10. The railway component (31-34) as claimed in claim 9,

characterized in that

the railway component (31-34) has a computing device (110,

210) which is programmed in software or in hardware to

autonomously transmit a self-describing data set (DS34, DS34')

and/or allow the diagnostic system (20) to request such a data

set (DS34, DS34') as part of a plug-and-play method following

connection to a diagnostic system (20) of the railway system

(10).

11. A diagnostic system (20) for a railway system (10) as

claimed in one of the preceding claims,

characterized in that

the diagnostic system (20) is so designed as to receive a data

set (DS34, DS34') from a railway component (31-34) which is

newly connected to the diagnostic system (20) and to integrate the railway component (31-34) into the further diagnostic operation on the basis of the data set (DS34, DS34').

12. The diagnostic system (20) as claimed in claim 11,

characterized in that

the diagnostic system (20) has a computing device (21) which

is programmed in software or in hardware to receive a data set

(DS34, DS34') from a railway component (31-34) which is newly

connected to the diagnostic system (20) and to integrate the

railway component (31-34) into the further diagnostic

operation on the basis of the data set (DS34, DS34').

13. A method for operating a railway system (10) which has a

diagnostic system (20) for monitoring railway components (31

34) of the railway system (10),

characterized in that

- following connection of a railway component (31-34) to the

diagnostic system (20), the railway component (31-34)

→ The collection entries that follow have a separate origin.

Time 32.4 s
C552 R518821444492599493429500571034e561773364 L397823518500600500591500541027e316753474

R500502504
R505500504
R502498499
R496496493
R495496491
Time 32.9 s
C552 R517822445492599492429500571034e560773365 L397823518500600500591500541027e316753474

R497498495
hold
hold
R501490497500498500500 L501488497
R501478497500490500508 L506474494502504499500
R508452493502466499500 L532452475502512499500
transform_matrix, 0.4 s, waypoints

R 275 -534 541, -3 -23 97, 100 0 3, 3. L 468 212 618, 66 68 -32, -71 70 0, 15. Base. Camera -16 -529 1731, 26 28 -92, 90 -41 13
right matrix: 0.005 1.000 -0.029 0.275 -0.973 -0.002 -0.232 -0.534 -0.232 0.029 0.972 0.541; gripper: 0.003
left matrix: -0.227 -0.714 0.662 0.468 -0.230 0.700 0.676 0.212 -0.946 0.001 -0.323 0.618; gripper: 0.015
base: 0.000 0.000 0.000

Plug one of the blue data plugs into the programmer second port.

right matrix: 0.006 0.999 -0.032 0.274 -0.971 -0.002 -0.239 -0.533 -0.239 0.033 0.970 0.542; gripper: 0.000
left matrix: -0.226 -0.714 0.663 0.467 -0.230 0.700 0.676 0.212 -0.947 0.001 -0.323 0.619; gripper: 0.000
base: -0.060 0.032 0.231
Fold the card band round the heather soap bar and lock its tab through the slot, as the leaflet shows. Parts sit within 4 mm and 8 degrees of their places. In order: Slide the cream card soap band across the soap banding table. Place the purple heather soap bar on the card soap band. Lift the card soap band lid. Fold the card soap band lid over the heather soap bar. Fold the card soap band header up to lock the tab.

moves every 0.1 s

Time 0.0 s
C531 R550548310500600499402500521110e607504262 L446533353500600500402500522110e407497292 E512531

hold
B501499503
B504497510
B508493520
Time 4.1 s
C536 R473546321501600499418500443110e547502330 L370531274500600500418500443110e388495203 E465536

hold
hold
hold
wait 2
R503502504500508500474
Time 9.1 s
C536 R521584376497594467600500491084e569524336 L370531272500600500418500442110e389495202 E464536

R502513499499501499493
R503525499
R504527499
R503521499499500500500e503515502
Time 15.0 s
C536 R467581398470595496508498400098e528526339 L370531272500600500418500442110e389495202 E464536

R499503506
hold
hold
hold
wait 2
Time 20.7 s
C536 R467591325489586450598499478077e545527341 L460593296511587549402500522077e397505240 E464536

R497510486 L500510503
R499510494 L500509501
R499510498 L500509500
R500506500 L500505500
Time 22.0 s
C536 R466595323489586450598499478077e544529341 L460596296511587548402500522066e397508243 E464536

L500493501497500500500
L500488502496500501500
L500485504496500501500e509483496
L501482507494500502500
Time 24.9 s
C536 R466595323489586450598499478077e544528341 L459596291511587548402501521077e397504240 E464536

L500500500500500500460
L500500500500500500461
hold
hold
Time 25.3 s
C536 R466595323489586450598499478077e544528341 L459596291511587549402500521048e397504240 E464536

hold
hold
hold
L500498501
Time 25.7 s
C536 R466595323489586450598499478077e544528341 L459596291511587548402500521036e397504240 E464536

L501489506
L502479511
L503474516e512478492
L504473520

autonomously transmits a self-describing data set (DS34,

DS34') and/or allows the diagnostic system (20) to request

such a data set (DS34, DS34') as part of a plug-and-play

method, and

- the diagnostic system (20) receives the data set (DS34,

DS34') from the railway component (31-34) and integrates

the railway component (31-34) into the further diagnostic

operation on the basis of the data set (DS34, DS34').

14. The diagnostic system (20) as claimed in claim 13,

characterized in that

the data set which arrives at the diagnostic system (20) as

part of the plug-and-play method following connection to the

diagnostic system (20) is a complete data set (DS34) which

itself completely describes the railway component and itself alone enables the subsequent diagnosis by the diagnostic system (20).

15. The diagnostic system (20) as claimed in claim 13,

characterized in that the data set (DS34') which arrives at

the diagnostic system (20) as part of the plug-and-play method

following connection to the diagnostic system (20) identifies

the railway components, such that the diagnostic system (20)

can expand the data set (DS34') received from the railway

component by adding supplementary component data (EKD) from

another source (DB), thus forming a complete data set (DS34)

which completely describes the railway component and enables

the subsequent diagnosis by the diagnostic system (20).